Кое-что я угадывал, и тогда мне было удобно на сцене. Но в других местах роли я не попадал на знакомые приемы, и тогда было плохо. Или случайно мне подвертывалась манера игры совсем другого знакомого мне актера, и я снова на минуту оживал. В третьем месте я угадывал еще кого-нибудь из знакомых артистов и копировал его, и так далее. Так в одной роли я играл десять образов, в одном человеке я видел десятки разных лиц. Каждое отдельное скопированное место само по себе было на что-то похоже, но все вместе было ни на что не похоже. Роль превратилась в одеяло, сшитое из лоскутьев, и я чувствовал себя на сцене очень плохо. Во второй роли не было ничего общего с тем самочувствием, которое создалось в «Чашке чаю», и потому «Старый математик» доставлял мне впервые творческие муки, причину которых я еще не ведал. Репетируя «Чашку чаю», я говорил себе: «Боже! Какая радость – искусство и творчество!» Когда я играл «Старого математика», я потихоньку признавался себе: «Боже! Какая пытка быть актером!»

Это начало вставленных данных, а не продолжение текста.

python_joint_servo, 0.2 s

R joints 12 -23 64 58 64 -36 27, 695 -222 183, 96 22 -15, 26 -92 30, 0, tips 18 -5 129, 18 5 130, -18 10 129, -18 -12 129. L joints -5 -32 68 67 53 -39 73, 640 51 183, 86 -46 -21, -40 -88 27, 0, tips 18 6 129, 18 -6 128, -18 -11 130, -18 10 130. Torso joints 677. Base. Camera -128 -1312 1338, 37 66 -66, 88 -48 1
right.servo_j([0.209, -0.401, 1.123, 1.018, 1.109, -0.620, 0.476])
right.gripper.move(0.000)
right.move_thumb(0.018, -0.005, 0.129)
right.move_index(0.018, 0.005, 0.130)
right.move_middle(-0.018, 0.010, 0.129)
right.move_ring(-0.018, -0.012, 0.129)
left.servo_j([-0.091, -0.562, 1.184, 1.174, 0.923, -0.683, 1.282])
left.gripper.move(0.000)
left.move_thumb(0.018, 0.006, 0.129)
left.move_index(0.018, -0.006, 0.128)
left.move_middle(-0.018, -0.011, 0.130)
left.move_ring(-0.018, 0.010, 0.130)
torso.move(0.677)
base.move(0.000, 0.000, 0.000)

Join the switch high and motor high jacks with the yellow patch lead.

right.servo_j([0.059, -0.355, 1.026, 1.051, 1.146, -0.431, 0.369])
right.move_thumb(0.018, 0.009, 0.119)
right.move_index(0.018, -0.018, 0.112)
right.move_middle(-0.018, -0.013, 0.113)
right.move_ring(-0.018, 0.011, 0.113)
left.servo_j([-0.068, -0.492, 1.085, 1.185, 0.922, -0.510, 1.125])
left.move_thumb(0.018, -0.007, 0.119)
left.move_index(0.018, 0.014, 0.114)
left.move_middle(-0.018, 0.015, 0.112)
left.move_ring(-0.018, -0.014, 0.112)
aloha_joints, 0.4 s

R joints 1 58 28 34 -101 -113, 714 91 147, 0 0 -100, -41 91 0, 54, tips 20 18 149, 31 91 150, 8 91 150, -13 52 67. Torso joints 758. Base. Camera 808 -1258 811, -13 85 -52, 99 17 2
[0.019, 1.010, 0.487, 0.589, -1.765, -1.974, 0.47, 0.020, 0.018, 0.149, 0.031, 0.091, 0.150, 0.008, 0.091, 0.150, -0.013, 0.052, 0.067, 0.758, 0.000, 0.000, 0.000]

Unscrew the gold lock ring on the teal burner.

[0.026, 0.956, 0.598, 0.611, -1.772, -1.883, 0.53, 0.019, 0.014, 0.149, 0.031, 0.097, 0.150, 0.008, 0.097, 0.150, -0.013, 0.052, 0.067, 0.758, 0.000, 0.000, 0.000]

Таким образом, искусство казалось мне то легким, то трудным, то восхитительным, то нестерпимым, то радостным, то мучительным. И я не ошибался тогда. Нет большей радости, как быть у себя дома на сцене, и нет ничего хуже, как быть гостем на ней. Нет ничего мучительнее обязанности во что бы то ни стало воплощать чужое, смутное, вне тебя пребывающее. И по настоящее время эти противоречия то радуют, то терзают меня.
Мой первый дебютный спектакль состоялся в день именин матери, пятого сентября 1877 года. Наконец сбывалось то, что казалось далеким и невозможным. Через несколько часов я буду стоять перед освещенной рампой, один, на возвышении, на глазах у всех. Много людей приедут из Москвы и из далеких окрестностей ради меня, и я могу с ними делать все, что мне заблагорассудится. Захочу – они будут сидеть смирно, слушать и смотреть на меня; захочу – будут смеяться. Поскорей бы выйти на сцену и испытать это чувство «публичности», как я называл его тогда.
Я целый день находился в неведомом мне до того повышенном состоянии, которое доводило меня до нервной дрожи. Минутами я был близок к обмороку – от счастья. Все, что напоминало предстоящий спектакль, вызывало сердцебиение, которое мешало мне говорить. Я чуть было не вылетел из экипажа в одну из таких минут. Это было в тот момент, когда мы с братом возвращались в имение на спектакль, из Москвы, из гимназии. Я держал на коленях огромных размеров картон, обнимая его, точно талию толстой женщины. В картоне были парики и гримировальные принадлежности. Их специфический запах пробивался в щели картона и бил мне прямо в нос. Я почти до дурноты опьянялся этим запахом театра, актера, кулис и едва не выскочил на ухабе из экипажа. Когда же я приехал домой и увидал накрытые для гостей столы, посуду, лакеев от кондитеров, беготню и другие реальные приготовления к вечеру, сердцебиение и полуобморочное состояние заставили меня скорее сесть, чтобы не свалиться на пол.
Нам дали наскоро что-то поесть, усадив за какой-то случайный стол, на котором было наставлено много посуды. Как я люблю эти обеды среди суеты готовящегося праздника! В эти минуты реально чувствуешь надвигающееся большое, важное и радостное событие.
В театральном флигеле была еще большая суматоха. Там сестры с подругами и с молодыми людьми – нашими знакомыми и товарищами – разносили костюмы и распределяли их по уборным и вешалкам. Гримеры готовили бороды, краски, парики, расчесывали и завивали их. Мальчик, которого все звали Яшей, шмыгал из одной уборной в другую. Мы встретились в этот день, чтобы никогда не расставаться. Якову Ивановичу Гремиславскому суждено было сыграть большую роль в театре и поставить свое искусство на ту высоту, которая заставила удивляться его работе Европу и Америку.